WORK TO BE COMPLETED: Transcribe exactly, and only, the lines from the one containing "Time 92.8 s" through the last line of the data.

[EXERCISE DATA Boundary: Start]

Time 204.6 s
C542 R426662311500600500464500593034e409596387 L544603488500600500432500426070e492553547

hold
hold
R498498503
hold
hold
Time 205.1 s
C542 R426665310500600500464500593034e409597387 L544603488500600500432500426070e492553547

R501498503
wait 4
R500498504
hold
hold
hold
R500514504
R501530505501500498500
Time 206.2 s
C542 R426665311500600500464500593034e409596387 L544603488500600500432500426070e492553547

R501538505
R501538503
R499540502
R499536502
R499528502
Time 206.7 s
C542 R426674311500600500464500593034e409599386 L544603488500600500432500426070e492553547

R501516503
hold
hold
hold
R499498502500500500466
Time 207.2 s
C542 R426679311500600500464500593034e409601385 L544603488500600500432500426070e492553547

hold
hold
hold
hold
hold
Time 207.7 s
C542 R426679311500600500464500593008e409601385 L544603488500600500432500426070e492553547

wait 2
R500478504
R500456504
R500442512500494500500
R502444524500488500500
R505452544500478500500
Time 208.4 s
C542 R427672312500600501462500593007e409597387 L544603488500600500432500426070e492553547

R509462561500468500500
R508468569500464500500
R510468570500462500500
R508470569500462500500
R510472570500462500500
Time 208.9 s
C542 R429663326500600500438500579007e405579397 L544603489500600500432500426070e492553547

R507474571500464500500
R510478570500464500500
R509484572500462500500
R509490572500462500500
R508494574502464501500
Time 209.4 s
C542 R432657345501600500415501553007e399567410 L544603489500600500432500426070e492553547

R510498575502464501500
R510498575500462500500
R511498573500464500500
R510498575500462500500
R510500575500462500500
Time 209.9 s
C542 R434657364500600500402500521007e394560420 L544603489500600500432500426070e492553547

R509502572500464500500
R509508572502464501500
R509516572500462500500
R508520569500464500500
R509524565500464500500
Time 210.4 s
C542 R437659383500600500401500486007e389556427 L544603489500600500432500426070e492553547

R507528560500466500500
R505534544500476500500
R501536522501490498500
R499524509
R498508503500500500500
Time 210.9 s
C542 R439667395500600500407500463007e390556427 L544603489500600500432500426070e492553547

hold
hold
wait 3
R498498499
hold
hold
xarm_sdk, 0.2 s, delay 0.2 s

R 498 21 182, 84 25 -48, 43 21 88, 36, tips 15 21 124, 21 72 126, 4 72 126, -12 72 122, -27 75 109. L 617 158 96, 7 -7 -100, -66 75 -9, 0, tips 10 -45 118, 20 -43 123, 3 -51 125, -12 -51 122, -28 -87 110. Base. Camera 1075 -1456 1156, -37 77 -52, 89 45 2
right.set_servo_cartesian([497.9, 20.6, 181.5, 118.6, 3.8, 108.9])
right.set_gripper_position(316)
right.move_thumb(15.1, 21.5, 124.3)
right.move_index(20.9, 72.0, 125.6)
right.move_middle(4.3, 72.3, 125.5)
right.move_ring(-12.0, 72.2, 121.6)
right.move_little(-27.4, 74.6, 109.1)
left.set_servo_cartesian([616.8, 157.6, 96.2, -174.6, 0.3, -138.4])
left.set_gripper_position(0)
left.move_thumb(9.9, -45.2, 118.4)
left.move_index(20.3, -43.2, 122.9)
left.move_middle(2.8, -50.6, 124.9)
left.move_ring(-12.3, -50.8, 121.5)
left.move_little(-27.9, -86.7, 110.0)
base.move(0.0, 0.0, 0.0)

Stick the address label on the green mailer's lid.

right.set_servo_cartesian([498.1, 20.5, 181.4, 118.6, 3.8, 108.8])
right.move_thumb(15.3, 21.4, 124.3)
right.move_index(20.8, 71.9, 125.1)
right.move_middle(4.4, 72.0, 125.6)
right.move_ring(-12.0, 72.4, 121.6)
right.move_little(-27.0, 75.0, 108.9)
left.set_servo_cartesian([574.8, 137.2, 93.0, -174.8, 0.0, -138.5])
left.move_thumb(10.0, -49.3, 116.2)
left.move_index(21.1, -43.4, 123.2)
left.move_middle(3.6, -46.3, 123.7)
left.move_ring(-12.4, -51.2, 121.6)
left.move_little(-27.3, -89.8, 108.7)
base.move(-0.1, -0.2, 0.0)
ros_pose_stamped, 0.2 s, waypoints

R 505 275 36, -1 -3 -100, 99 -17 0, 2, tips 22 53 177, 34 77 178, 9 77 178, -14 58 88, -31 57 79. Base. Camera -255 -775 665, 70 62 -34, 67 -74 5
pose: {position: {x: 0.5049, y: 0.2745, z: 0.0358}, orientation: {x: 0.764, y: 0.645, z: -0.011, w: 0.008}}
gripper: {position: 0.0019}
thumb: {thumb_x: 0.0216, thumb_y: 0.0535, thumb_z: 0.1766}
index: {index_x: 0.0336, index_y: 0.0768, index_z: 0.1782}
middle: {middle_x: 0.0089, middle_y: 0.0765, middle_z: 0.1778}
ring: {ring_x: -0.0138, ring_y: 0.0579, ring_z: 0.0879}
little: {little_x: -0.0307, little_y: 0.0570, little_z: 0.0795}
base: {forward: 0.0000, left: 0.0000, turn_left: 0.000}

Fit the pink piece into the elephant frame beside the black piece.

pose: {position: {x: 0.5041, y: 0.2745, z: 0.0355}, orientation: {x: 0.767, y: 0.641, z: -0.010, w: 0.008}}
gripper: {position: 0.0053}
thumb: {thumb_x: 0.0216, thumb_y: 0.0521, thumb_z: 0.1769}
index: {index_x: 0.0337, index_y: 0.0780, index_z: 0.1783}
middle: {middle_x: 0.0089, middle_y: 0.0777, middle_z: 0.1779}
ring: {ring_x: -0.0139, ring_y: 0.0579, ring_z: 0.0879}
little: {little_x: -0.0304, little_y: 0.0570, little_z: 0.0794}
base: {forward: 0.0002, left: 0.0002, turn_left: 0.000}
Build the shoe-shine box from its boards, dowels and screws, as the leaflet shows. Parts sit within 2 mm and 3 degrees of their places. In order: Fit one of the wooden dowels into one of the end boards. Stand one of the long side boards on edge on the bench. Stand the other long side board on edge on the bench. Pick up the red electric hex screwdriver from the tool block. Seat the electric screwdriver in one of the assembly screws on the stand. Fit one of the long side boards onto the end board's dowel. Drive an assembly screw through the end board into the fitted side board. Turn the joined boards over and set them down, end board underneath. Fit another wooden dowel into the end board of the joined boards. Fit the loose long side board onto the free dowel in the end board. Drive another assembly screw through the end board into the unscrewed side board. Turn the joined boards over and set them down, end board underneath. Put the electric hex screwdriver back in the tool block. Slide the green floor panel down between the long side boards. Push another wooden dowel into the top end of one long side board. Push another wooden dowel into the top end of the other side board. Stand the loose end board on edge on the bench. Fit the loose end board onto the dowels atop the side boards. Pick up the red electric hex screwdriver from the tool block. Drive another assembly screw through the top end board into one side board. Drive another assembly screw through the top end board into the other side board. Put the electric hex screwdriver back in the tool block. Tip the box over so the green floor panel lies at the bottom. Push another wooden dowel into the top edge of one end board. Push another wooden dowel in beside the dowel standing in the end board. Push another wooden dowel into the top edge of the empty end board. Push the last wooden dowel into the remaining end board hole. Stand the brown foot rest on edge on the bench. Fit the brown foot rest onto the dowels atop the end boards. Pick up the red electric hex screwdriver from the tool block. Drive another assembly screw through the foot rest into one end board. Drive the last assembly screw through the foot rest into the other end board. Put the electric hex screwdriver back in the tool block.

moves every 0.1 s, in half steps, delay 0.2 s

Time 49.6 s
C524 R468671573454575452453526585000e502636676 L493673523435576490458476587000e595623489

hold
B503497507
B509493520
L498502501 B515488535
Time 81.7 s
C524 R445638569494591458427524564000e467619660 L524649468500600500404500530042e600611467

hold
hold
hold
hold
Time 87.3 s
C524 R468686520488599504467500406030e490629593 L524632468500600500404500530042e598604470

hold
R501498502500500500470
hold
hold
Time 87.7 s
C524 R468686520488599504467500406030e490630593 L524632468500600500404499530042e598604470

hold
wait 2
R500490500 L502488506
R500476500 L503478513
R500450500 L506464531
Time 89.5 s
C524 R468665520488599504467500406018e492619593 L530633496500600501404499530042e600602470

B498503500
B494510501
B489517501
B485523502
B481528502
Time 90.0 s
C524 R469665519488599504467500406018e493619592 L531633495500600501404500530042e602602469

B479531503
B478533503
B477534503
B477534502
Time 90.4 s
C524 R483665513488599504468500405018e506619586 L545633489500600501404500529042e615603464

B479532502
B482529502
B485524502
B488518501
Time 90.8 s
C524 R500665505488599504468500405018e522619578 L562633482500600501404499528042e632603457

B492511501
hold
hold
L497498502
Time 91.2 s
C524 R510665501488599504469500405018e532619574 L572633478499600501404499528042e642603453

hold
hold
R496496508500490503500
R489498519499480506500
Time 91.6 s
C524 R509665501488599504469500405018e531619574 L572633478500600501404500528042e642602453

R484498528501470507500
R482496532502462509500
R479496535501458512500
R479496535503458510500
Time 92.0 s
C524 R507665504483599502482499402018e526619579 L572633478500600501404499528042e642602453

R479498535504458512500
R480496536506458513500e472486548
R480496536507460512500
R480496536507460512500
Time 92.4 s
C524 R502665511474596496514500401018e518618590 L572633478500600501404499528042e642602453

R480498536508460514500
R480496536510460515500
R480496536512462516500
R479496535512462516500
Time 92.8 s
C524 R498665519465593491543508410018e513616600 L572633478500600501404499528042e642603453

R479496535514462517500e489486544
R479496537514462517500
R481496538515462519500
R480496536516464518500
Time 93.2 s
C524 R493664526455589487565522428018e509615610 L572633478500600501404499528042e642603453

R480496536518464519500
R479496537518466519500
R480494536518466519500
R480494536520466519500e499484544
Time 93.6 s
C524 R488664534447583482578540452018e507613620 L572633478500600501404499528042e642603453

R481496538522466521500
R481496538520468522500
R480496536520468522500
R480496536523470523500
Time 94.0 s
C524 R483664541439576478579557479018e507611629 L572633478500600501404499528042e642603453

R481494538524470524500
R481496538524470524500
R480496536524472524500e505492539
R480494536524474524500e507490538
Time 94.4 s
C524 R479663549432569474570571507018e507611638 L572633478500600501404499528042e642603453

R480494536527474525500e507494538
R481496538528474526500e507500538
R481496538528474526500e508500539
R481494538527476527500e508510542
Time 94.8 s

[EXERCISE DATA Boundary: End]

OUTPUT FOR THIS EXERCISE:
Time 92.8 s
C524 R498665519465593491543508410018e513616600 L572633478500600501404499528042e642603453

R479496535514462517500e489486544
R479496537514462517500
R481496538515462519500
R480496536516464518500
Time 93.2 s
C524 R493664526455589487565522428018e509615610 L572633478500600501404499528042e642603453

R480496536518464519500
R479496537518466519500
R480494536518466519500
R480494536520466519500e499484544
Time 93.6 s
C524 R488664534447583482578540452018e507613620 L572633478500600501404499528042e642603453

R481496538522466521500
R481496538520468522500
R480496536520468522500
R480496536523470523500
Time 94.0 s
C524 R483664541439576478579557479018e507611629 L572633478500600501404499528042e642603453

R481494538524470524500
R481496538524470524500
R480496536524472524500e505492539
R480494536524474524500e507490538
Time 94.4 s
C524 R479663549432569474570571507018e507611638 L572633478500600501404499528042e642603453

R480494536527474525500e507494538
R481496538528474526500e507500538
R481496538528474526500e508500539
R481494538527476527500e508510542
Time 94.8 s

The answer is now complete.